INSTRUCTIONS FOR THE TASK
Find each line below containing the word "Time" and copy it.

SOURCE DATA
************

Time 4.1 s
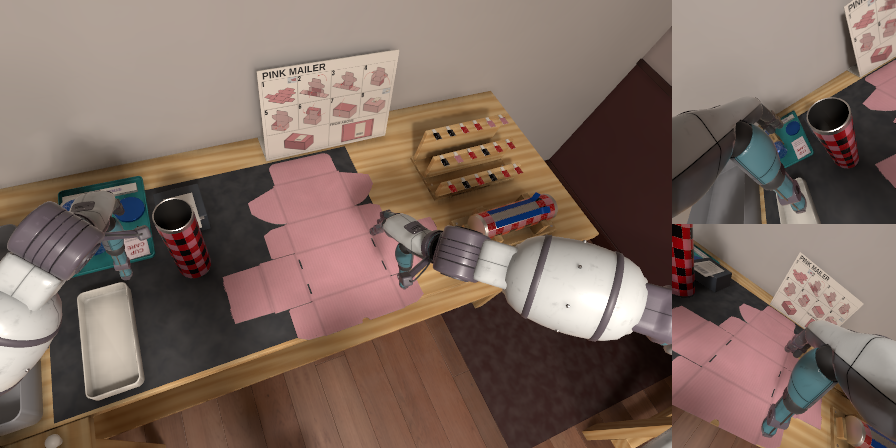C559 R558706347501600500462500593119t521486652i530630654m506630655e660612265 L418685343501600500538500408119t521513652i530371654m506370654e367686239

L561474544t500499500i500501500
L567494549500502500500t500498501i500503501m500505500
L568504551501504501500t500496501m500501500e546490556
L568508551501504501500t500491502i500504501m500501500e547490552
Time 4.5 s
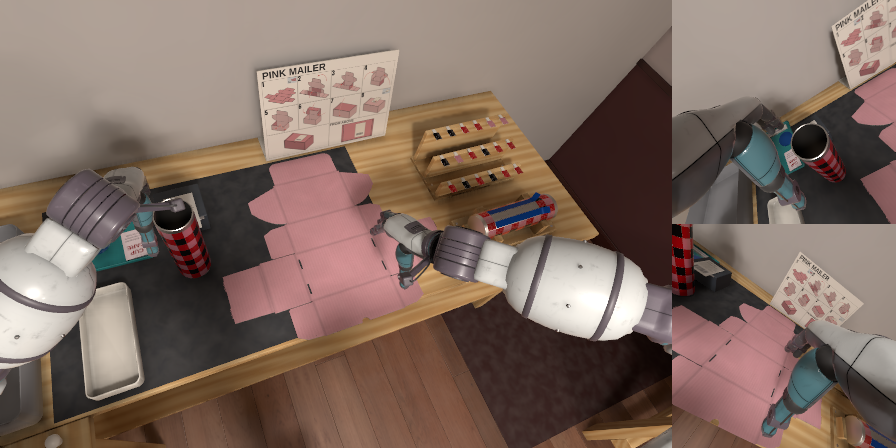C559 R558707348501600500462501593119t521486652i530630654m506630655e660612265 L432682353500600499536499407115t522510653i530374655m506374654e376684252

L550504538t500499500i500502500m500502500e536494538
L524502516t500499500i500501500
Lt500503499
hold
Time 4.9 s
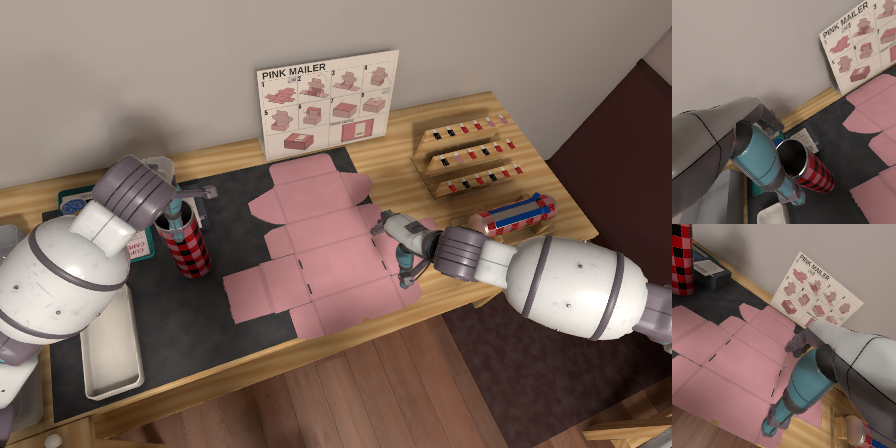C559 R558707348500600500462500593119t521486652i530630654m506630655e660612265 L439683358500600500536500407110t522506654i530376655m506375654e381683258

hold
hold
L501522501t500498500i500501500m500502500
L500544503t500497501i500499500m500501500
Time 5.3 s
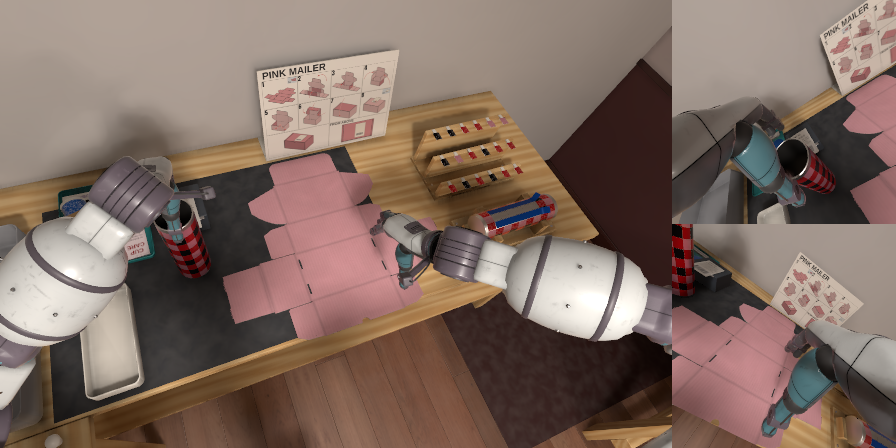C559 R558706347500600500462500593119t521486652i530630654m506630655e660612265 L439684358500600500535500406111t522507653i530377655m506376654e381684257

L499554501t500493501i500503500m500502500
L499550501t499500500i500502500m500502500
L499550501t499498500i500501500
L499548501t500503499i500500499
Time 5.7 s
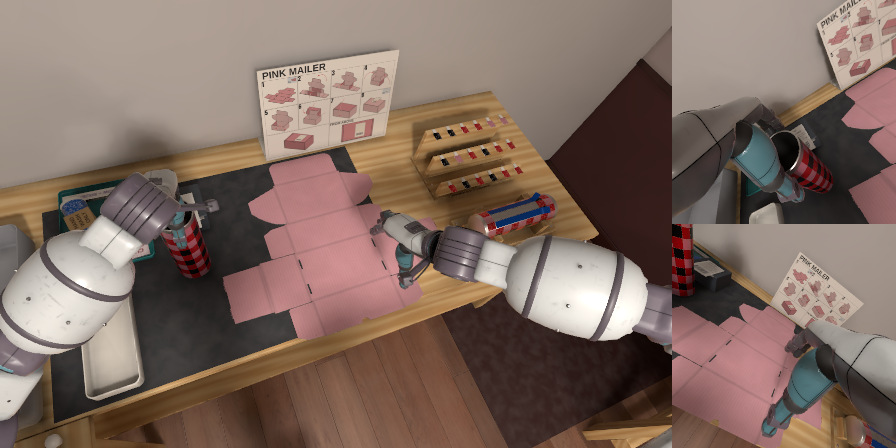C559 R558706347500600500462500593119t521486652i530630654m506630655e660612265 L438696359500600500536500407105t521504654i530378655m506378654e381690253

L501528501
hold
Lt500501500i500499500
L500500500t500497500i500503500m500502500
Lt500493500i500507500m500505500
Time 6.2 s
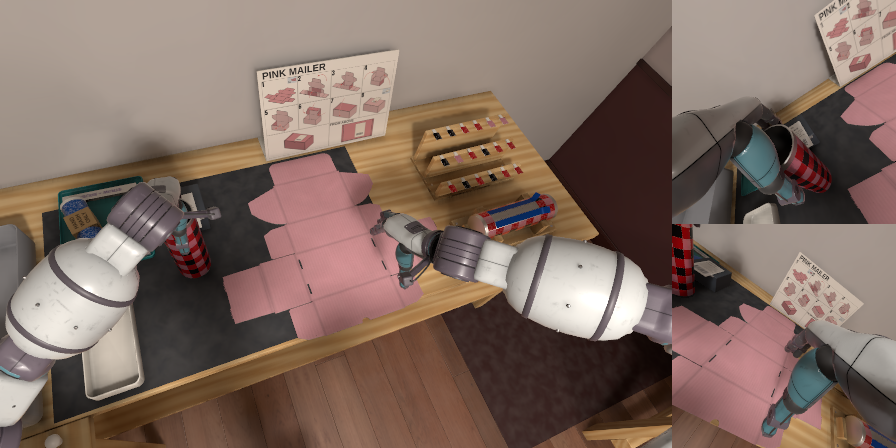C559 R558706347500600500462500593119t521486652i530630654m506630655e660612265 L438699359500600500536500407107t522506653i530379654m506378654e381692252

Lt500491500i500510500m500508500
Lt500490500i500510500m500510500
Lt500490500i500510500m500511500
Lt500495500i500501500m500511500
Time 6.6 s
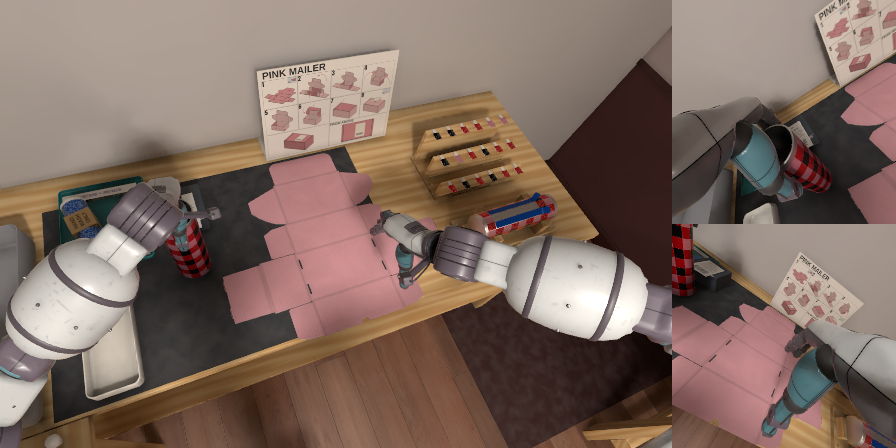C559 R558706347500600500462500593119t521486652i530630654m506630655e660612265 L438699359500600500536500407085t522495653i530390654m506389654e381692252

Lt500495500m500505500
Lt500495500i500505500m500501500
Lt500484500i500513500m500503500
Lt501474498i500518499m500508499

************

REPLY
Time 4.1 s
Time 4.5 s
Time 4.9 s
Time 5.3 s
Time 5.7 s
Time 6.2 s
Time 6.6 s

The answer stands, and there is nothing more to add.